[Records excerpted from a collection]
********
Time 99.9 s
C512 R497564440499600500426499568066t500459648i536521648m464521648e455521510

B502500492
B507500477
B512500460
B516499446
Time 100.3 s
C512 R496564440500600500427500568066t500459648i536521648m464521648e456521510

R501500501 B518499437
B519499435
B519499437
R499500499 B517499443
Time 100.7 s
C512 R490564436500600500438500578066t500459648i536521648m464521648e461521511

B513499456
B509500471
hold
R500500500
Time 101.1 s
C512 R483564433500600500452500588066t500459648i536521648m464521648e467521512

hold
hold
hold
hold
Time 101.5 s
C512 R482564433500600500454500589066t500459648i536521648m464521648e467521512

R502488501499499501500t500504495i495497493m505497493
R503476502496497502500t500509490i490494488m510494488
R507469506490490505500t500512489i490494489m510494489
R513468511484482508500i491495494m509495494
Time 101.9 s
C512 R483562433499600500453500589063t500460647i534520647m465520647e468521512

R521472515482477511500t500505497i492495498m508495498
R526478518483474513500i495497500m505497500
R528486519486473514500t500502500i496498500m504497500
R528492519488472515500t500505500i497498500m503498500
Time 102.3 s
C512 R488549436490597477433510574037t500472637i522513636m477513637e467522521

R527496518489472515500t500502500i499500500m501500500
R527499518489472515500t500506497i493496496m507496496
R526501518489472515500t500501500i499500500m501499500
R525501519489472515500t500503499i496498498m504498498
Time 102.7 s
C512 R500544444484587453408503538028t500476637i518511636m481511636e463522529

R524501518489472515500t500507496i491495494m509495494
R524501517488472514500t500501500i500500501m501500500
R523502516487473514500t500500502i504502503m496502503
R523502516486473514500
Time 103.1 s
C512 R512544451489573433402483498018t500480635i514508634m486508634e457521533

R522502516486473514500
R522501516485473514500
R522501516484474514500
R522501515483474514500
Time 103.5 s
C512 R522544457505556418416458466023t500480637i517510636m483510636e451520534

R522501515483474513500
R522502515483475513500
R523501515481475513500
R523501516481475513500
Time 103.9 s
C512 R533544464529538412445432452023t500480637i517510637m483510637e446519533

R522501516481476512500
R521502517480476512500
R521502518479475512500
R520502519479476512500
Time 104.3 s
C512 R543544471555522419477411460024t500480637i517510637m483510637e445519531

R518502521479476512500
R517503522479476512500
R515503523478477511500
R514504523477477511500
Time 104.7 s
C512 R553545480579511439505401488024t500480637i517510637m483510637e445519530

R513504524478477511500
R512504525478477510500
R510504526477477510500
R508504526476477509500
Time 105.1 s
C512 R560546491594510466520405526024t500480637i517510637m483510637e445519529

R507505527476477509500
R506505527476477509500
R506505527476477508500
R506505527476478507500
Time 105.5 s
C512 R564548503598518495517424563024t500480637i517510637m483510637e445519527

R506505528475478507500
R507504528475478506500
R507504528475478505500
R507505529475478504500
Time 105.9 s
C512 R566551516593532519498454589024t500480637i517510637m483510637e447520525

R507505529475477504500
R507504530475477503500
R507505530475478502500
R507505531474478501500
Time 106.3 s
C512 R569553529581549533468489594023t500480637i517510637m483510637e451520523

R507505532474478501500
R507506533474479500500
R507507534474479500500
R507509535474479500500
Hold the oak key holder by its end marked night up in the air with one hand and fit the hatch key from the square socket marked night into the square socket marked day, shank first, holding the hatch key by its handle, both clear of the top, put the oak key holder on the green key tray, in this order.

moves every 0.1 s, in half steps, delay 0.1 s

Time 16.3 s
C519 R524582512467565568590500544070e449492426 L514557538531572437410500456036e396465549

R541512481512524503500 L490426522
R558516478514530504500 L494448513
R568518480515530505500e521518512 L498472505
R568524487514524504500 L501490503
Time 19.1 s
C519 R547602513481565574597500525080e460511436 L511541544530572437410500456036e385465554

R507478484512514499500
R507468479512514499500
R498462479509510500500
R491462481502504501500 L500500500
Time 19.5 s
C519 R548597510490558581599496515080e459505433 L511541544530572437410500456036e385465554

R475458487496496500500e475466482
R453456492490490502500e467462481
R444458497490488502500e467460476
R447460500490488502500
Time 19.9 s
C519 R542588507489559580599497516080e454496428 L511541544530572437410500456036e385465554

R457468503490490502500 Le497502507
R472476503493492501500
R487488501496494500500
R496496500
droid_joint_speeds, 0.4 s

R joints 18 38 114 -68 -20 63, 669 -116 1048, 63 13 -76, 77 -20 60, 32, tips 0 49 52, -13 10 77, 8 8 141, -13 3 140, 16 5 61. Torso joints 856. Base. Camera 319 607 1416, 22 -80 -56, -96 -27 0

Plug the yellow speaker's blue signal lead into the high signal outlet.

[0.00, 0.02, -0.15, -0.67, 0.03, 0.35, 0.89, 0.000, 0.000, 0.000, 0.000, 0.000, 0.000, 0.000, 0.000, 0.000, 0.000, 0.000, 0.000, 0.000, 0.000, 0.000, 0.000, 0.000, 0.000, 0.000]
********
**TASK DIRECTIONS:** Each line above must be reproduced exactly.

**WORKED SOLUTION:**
Time 99.9 s
C512 R497564440499600500426499568066t500459648i536521648m464521648e455521510

B502500492
B507500477
B512500460
B516499446
Time 100.3 s
C512 R496564440500600500427500568066t500459648i536521648m464521648e456521510

R501500501 B518499437
B519499435
B519499437
R499500499 B517499443
Time 100.7 s
C512 R490564436500600500438500578066t500459648i536521648m464521648e461521511

B513499456
B509500471
hold
R500500500
Time 101.1 s
C512 R483564433500600500452500588066t500459648i536521648m464521648e467521512

hold
hold
hold
hold
Time 101.5 s
C512 R482564433500600500454500589066t500459648i536521648m464521648e467521512

R502488501499499501500t500504495i495497493m505497493
R503476502496497502500t500509490i490494488m510494488
R507469506490490505500t500512489i490494489m510494489
R513468511484482508500i491495494m509495494
Time 101.9 s
C512 R483562433499600500453500589063t500460647i534520647m465520647e468521512

R521472515482477511500t500505497i492495498m508495498
R526478518483474513500i495497500m505497500
R528486519486473514500t500502500i496498500m504497500
R528492519488472515500t500505500i497498500m503498500
Time 102.3 s
C512 R488549436490597477433510574037t500472637i522513636m477513637e467522521

R527496518489472515500t500502500i499500500m501500500
R527499518489472515500t500506497i493496496m507496496
R526501518489472515500t500501500i499500500m501499500
R525501519489472515500t500503499i496498498m504498498
Time 102.7 s
C512 R500544444484587453408503538028t500476637i518511636m481511636e463522529

R524501518489472515500t500507496i491495494m509495494
R524501517488472514500t500501500i500500501m501500500
R523502516487473514500t500500502i504502503m496502503
R523502516486473514500
Time 103.1 s
C512 R512544451489573433402483498018t500480635i514508634m486508634e457521533

R522502516486473514500
R522501516485473514500
R522501516484474514500
R522501515483474514500
Time 103.5 s
C512 R522544457505556418416458466023t500480637i517510636m483510636e451520534

R522501515483474513500
R522502515483475513500
R523501515481475513500
R523501516481475513500
Time 103.9 s
C512 R533544464529538412445432452023t500480637i517510637m483510637e446519533

R522501516481476512500
R521502517480476512500
R521502518479475512500
R520502519479476512500
Time 104.3 s
C512 R543544471555522419477411460024t500480637i517510637m483510637e445519531

R518502521479476512500
R517503522479476512500
R515503523478477511500
R514504523477477511500
Time 104.7 s
C512 R553545480579511439505401488024t500480637i517510637m483510637e445519530

R513504524478477511500
R512504525478477510500
R510504526477477510500
R508504526476477509500
Time 105.1 s
C512 R560546491594510466520405526024t500480637i517510637m483510637e445519529

R507505527476477509500
R506505527476477509500
R506505527476477508500
R506505527476478507500
Time 105.5 s
C512 R564548503598518495517424563024t500480637i517510637m483510637e445519527

R506505528475478507500
R507504528475478506500
R507504528475478505500
R507505529475478504500
Time 105.9 s
C512 R566551516593532519498454589024t500480637i517510637m483510637e447520525

R507505529475477504500
R507504530475477503500
R507505530475478502500
R507505531474478501500
Time 106.3 s
C512 R569553529581549533468489594023t500480637i517510637m483510637e451520523

R507505532474478501500
R507506533474479500500
R507507534474479500500
R507509535474479500500
Hold the oak key holder by its end marked night up in the air with one hand and fit the hatch key from the square socket marked night into the square socket marked day, shank first, holding the hatch key by its handle, both clear of the top, put the oak key holder on the green key tray, in this order.

moves every 0.1 s, in half steps, delay 0.1 s

Time 16.3 s
C519 R524582512467565568590500544070e449492426 L514557538531572437410500456036e396465549

R541512481512524503500 L490426522
R558516478514530504500 L494448513
R568518480515530505500e521518512 L498472505
R568524487514524504500 L501490503
Time 19.1 s
C519 R547602513481565574597500525080e460511436 L511541544530572437410500456036e385465554

R507478484512514499500
R507468479512514499500
R498462479509510500500
R491462481502504501500 L500500500
Time 19.5 s
C519 R548597510490558581599496515080e459505433 L511541544530572437410500456036e385465554

R475458487496496500500e475466482
R453456492490490502500e467462481
R444458497490488502500e467460476
R447460500490488502500
Time 19.9 s
C519 R542588507489559580599497516080e454496428 L511541544530572437410500456036e385465554

R457468503490490502500 Le497502507
R472476503493492501500
R487488501496494500500
R496496500
droid_joint_speeds, 0.4 s

R joints 18 38 114 -68 -20 63, 669 -116 1048, 63 13 -76, 77 -20 60, 32, tips 0 49 52, -13 10 77, 8 8 141, -13 3 140, 16 5 61. Torso joints 856. Base. Camera 319 607 1416, 22 -80 -56, -96 -27 0

Plug the yellow speaker's blue signal lead into the high signal outlet.

[0.00, 0.02, -0.15, -0.67, 0.03, 0.35, 0.89, 0.000, 0.000, 0.000, 0.000, 0.000, 0.000, 0.000, 0.000, 0.000, 0.000, 0.000, 0.000, 0.000, 0.000, 0.000, 0.000, 0.000, 0.000, 0.000]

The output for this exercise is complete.